According to Nielsen syndicated data for the latest 52 weeks’ period ending February 22, 2025, the Pataday Once Daily Relief Ophthalmic Solution, 0.2% (OTC) market3 achieved annual sales of approximately $50.7 million*.
Commenting on the launch, Marc Kikuchi, president & business head, North America said, “We are pleased to continue to expand our OTC ophthalmic portfolio.
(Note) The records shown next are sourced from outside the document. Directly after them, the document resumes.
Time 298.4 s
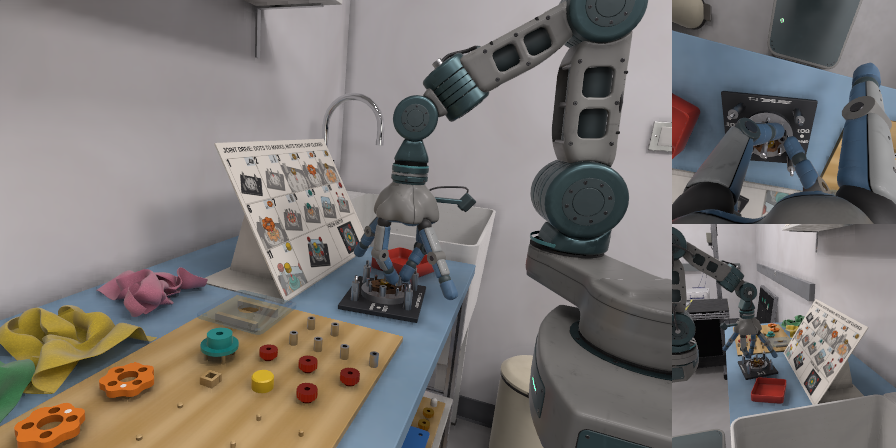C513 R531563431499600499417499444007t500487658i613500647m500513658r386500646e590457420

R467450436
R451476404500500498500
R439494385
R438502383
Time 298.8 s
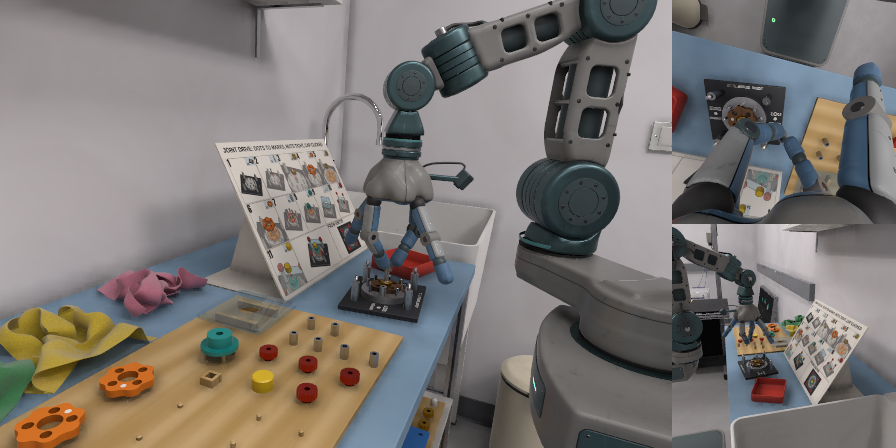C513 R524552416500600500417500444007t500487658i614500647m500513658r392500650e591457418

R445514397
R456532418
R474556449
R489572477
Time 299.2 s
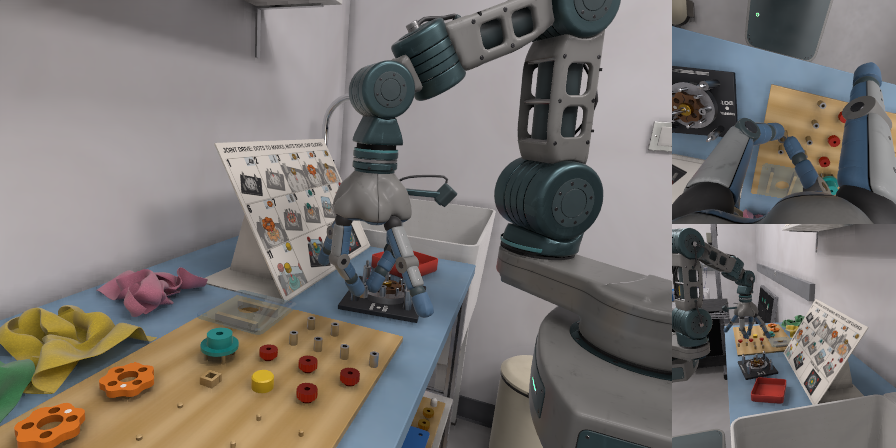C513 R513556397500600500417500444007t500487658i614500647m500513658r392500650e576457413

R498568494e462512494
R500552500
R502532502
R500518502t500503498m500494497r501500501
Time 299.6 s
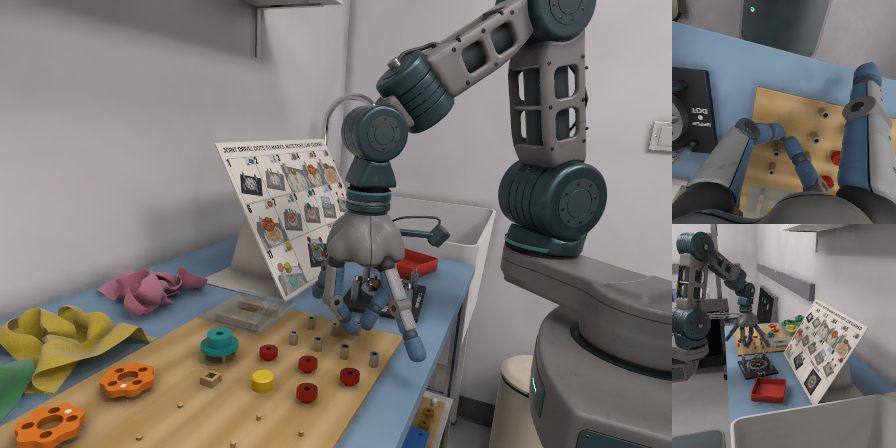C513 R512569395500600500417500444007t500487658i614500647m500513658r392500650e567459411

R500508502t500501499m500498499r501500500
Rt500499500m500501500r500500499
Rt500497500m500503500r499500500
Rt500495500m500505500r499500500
The addition of Olopatadine Hydrochloride Ophthalmic Solution USP, 0.2% highlights our commitment to meeting market needs and providing quality over-the-counter solutions for our customers.”
References
Glenmark’s Olopatadine Hydrochloride Ophthalmic Solution USP, 0.2% (OTC) is only marketed for the indications listed in Glenmark’s approved drug facts label.
This product is not manufactured or distributed by Alcon Laboratories, Inc., distributor of Pataday Once Daily Relief, and/or Novartis AG, owner of the registered trademark Pataday, respectively. [Neither Alcon nor Novartis make or license Glenmark’s product.]
Market includes brand and all available therapeutic equivalents. Note: Nielsen syndicated data obtained by Glenmark is only available for all approved RLD indications. Glenmark’s product is only approved for the indications listed in Glenmark’s approved label and is not marketed for all RLD indications.